1. Ensure that the default code page of the Windows machine running secure CRT is cp936.
Windows is already set by default. Others are the same as solution 1 above, but you only need to add one step: Set
Termencoding = cp936

2. Similar to solution 2 above, but the last step to modify termencoding is omitted. In this case
If Vim is enabled with locale as zh_cn, encoding = EUC-CN,
Fileencoding and termencoding are both null, that is, the value of encoding, which is the ideal condition.

It can be seen that understanding the three key points and the significance of the three parameters will greatly help the coding problem, and you will be able to do whatever you want in the future.
And can be used in other environments that require encoding and conversion.
To solve the problem.

Finally, we recommend a powerful windows ssh client-xshell, which has the same
Multi-tab ssh window capabilities, but the most convenient is that this tool also has the function of changing the Term encoding, so we
You don't need to adjust termencoding frequently. You only need to switch the encoding in the ssh software. This is the most used.
Convenient ssh tool. It is commercial software, but there is no limit on the use of non-registered users, but the 30-day trial period has exceeded
The system prompts registration every time it is started, which has no effect on the function.

Related Article

Contact Us

The content source of this page is from Internet, which doesn't represent Alibaba Cloud's opinion; products and services mentioned on that page don't have any relationship with Alibaba Cloud. If the content of the page makes you feel confusing, please write us an email, we will handle the problem within 5 days after receiving your email.

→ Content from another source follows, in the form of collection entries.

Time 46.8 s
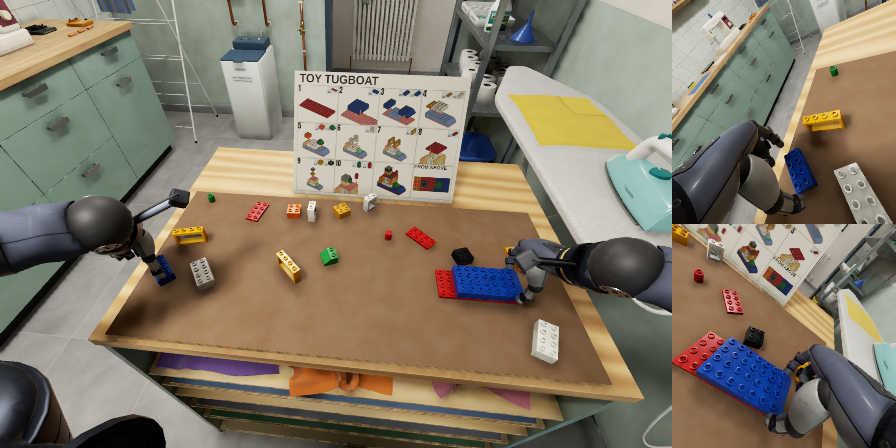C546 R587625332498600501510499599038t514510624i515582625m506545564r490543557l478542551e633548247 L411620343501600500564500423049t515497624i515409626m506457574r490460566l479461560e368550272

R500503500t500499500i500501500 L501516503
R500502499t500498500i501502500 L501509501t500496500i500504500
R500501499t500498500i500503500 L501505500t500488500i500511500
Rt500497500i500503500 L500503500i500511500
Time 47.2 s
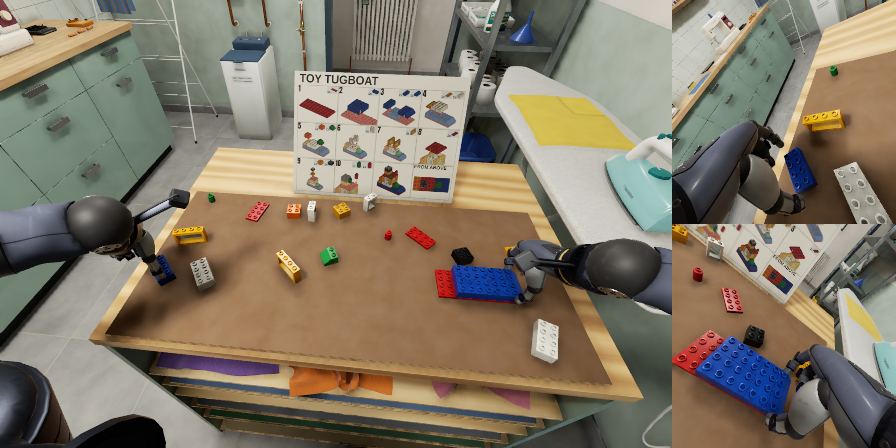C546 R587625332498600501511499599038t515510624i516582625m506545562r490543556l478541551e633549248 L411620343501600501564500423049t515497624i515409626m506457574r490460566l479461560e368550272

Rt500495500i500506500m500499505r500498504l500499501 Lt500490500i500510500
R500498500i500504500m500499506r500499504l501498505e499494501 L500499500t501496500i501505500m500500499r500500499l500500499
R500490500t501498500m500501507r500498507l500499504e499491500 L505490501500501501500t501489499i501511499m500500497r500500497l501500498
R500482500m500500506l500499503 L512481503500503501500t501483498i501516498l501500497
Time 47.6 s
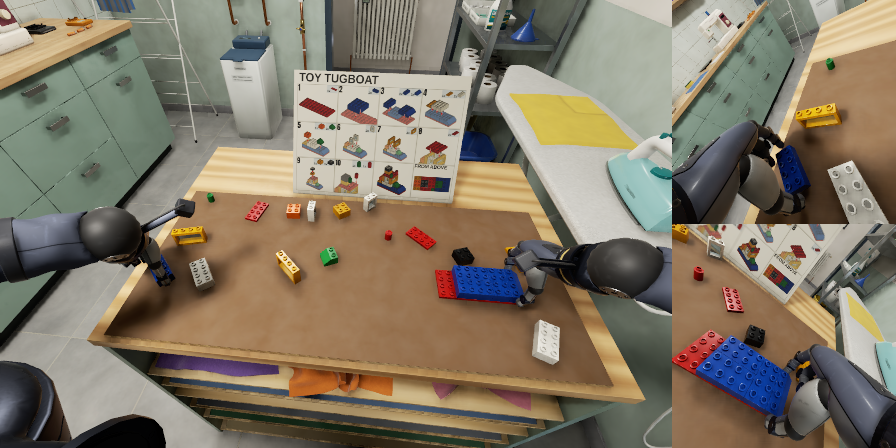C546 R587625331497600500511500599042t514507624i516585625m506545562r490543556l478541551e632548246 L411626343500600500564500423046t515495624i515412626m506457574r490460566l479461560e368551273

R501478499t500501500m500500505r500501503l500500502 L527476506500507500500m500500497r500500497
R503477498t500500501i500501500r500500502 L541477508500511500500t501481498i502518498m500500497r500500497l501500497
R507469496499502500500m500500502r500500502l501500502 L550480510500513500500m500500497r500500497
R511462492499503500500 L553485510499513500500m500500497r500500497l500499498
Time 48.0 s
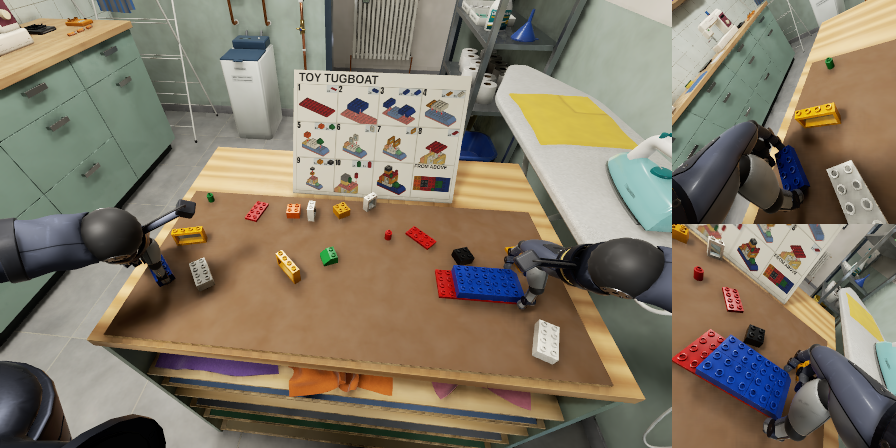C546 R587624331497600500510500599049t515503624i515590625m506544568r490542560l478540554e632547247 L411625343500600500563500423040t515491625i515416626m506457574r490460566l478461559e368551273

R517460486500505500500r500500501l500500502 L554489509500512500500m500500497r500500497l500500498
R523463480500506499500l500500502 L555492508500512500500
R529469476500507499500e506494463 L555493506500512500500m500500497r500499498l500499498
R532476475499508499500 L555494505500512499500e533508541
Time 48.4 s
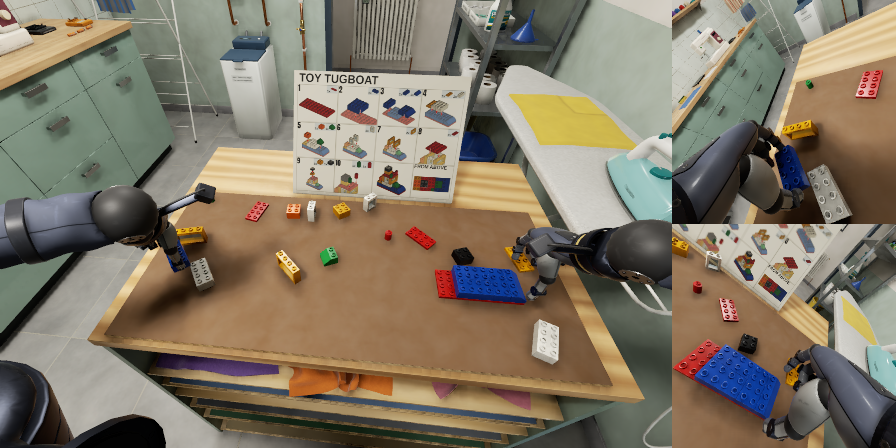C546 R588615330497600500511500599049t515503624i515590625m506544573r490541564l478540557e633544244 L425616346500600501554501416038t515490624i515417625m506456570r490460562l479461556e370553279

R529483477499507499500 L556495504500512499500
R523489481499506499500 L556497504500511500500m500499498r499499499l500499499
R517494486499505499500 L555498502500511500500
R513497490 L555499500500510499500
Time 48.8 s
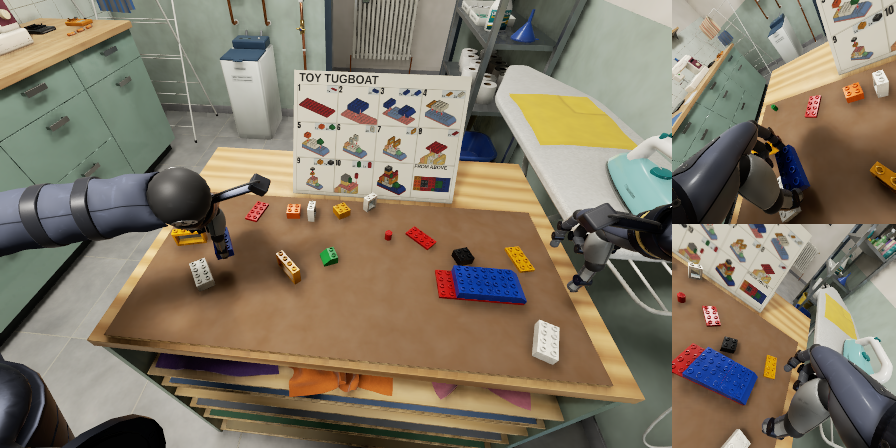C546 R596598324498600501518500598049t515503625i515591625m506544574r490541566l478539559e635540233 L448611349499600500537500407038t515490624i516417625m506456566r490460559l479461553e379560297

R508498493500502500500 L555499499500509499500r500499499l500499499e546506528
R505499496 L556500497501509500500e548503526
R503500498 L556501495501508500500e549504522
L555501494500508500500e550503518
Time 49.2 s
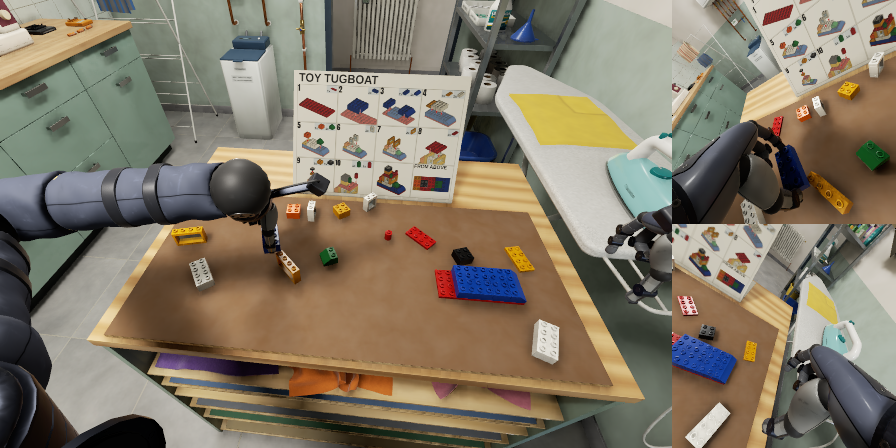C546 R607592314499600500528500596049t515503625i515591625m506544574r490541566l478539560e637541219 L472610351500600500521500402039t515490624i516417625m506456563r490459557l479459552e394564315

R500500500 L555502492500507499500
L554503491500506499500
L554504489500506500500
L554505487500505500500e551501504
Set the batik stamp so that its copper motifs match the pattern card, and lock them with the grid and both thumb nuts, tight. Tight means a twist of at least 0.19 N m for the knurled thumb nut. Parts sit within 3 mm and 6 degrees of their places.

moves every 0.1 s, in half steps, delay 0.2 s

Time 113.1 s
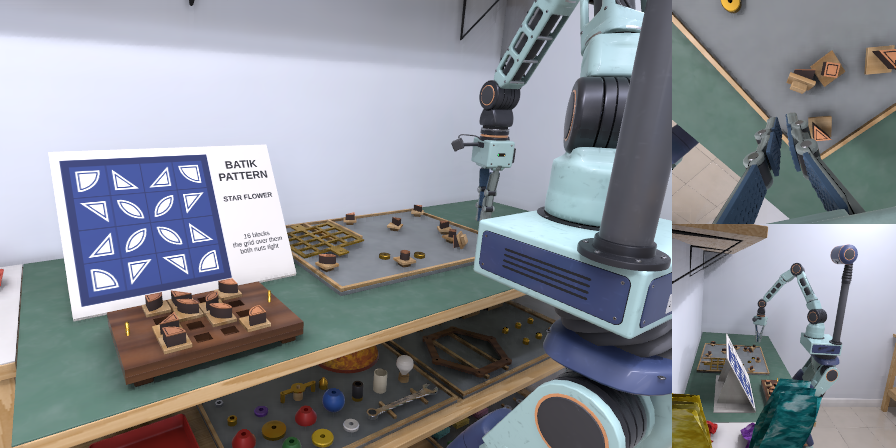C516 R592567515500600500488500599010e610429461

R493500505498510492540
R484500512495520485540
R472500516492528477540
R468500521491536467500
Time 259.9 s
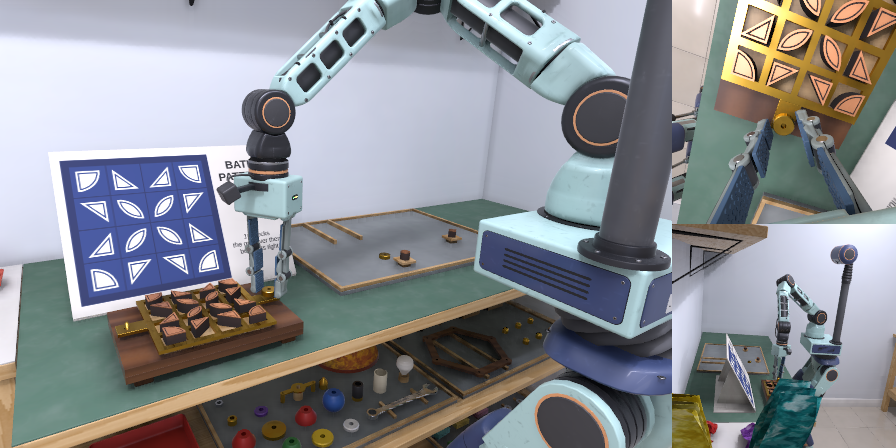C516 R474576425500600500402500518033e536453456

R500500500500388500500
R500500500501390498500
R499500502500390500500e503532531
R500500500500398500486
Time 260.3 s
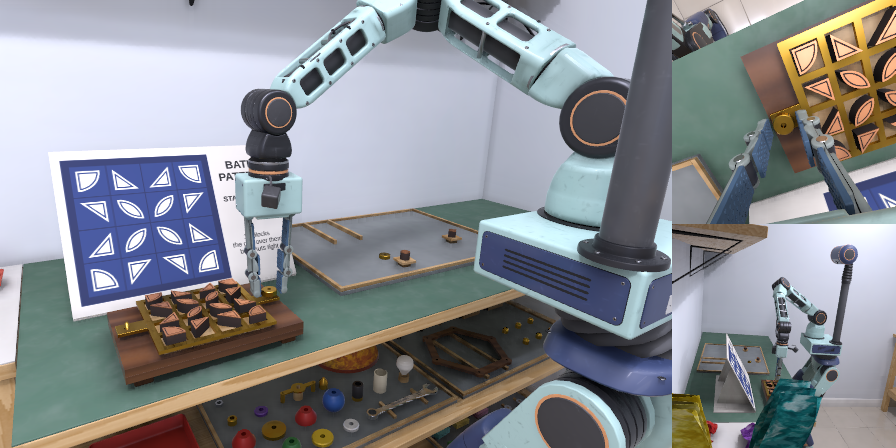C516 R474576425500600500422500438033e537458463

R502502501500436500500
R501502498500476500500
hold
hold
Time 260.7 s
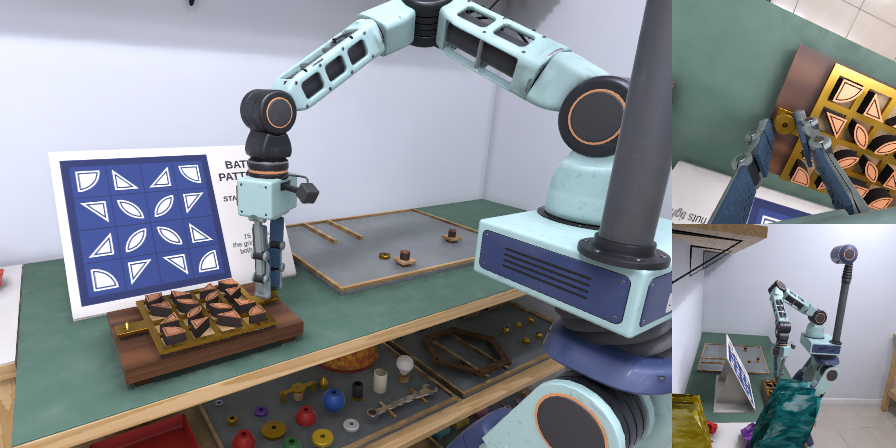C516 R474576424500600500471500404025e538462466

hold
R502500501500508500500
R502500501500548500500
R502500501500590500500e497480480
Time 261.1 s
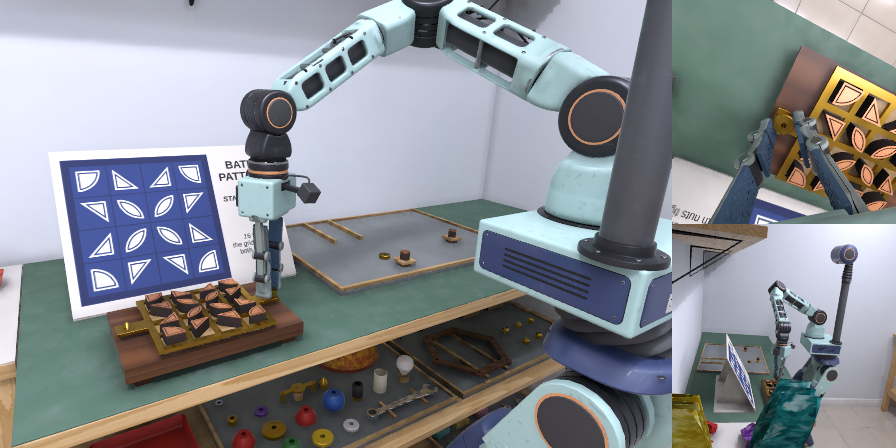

If you find any instances of plagiarism from the community, please send an email to: info-contact@alibabacloud.com and provide relevant evidence. A staff member will contact you within 5 working days.

A Free Trial That Lets You Build Big!

Start building with 50+ products and up to 12 months usage for Elastic Compute Service

  • Sales Support

    1 on 1 presale consultation

  • After-Sales Support

    24/7 Technical Support 6 Free Tickets per Quarter Faster Response

  • Alibaba Cloud offers highly flexible support services tailored to meet your exact needs.